In a surprise move, Taiwan's president-elect, Mr. Chen Shui-bian, picked the current defense minister, Mr. Tang Fei, to serve as his prime minister. It is a good move: It ensures continuity in government, provides the new Cabinet with much-needed experience and will help reassure Chinese on both sides of the Taiwan Strait.
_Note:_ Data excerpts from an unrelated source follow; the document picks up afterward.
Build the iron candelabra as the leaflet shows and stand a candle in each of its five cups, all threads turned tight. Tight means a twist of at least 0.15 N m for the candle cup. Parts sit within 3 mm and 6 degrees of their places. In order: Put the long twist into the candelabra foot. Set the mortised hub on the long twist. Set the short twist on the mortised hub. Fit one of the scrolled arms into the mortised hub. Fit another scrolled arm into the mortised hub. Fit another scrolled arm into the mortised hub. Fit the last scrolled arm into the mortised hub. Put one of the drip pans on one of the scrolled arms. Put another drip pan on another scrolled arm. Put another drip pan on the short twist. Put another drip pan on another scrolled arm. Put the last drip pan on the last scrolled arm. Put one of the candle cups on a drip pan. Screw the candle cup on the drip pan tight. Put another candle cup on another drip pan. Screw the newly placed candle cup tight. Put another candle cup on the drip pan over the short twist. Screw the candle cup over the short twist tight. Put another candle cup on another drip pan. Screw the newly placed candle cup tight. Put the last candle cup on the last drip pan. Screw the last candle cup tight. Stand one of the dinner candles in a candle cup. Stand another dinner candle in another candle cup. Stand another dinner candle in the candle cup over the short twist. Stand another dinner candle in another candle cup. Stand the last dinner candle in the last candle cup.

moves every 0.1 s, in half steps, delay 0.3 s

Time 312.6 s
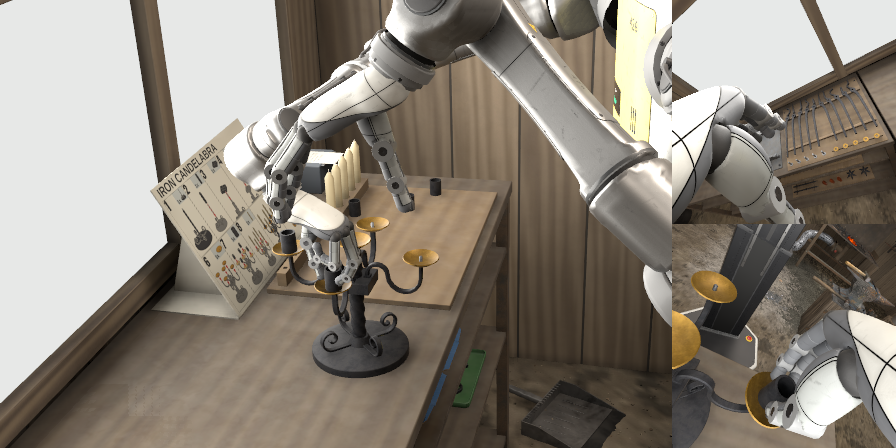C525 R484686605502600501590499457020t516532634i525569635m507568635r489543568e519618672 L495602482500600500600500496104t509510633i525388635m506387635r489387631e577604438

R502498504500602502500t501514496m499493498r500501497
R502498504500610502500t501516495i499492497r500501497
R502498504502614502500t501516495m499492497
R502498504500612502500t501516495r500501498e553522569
Mr. Chen was expected to reach out to the Nationalist opposition to fill the Cabinet. His party, the Democratic Progressive Party, has no experience in national government, the bureaucracy is filled with Nationalist stalwarts and that party still has a majority in the Parliament. But the choice of Mr. Tang was unexpected. Only last week, he had turned down the president-elect's request to stay on as defense chief. And during the last weeks of the campaign, Mr. Chen was endorsed by Mr. Lee Yuan-tseh, a Nobel Prize laureate and head of Taiwan's most prestigious academic research institute, prompting speculation that he would head the new government.
Nonetheless, Mr. Tang is a good man for the post. A former fighter pilot, he commands respect in the armed forces. That is vital, given questions surrounding the military's loyalties after 50 years of Nationalist rule. (The military has said repeatedly that it will support the Cabinet.) Mr. Tang has won high marks for his reform of the armed forces. And as a mainland-born Chinese, he should reassure hardliners in Beijing about Taipei's commitment to the one-China policy. Beijing will also take heart from the decision to establish a special office for Mr. Lee, from which he will concentrate on cross-strait issues.